Amendments to the VAT Act – New Registration Rules


The new registration rules 

Effective 1 April 2014 the following rules apply:

Compulsory registration 

• Where the actual value of taxable supplies has exceeded R1 million in any 12-month period (previous rules unchanged).

• Where any person has entered into an agreement in terms of which they will be obliged to make taxable supplies with a value in excess of R1 million in the next period of 12 months (new rule).

• Where a person conducts an enterprise of supplying electronic services with a value in excess of R50 000 (the VAT Act is not clear as to the time frame in which the value of supplies must be achieved) (new rule). 

Voluntary registration 

• Where the actual value of taxable supplies has exceeded R50 000 in any 12-month period (previous rule unchanged).
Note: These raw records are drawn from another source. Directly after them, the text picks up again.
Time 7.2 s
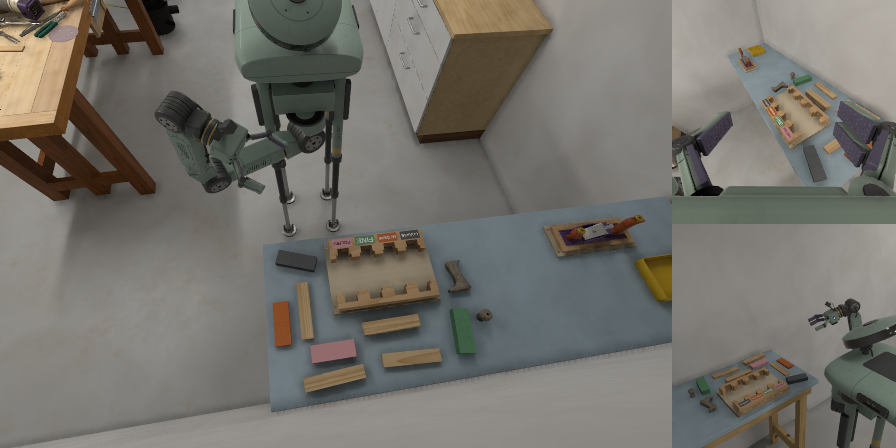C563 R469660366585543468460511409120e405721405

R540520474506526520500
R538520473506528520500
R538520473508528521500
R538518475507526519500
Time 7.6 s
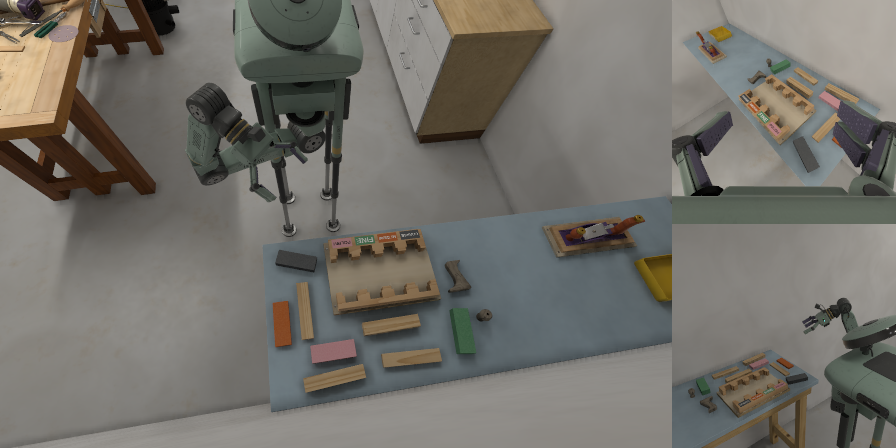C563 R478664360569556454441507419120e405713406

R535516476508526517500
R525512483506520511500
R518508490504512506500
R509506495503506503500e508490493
• The value of taxable supplies is likely to exceed R50 000 in the next period of 12 months.

– If registered on this basis, must account for VAT on the payments basis until the R50 000 threshold is achieved

– Regulations will be issued to govern this option (new rule).

• Due to the nature of activities a person will only generate taxable supplies in the future

– Should include vendors conducting farming, mining, construction and similar activities where the activity will only generate consideration in the future;

– Government Notice to be issued to notify the qualifying activities (rule unchanged except for the reference to the Government Notice).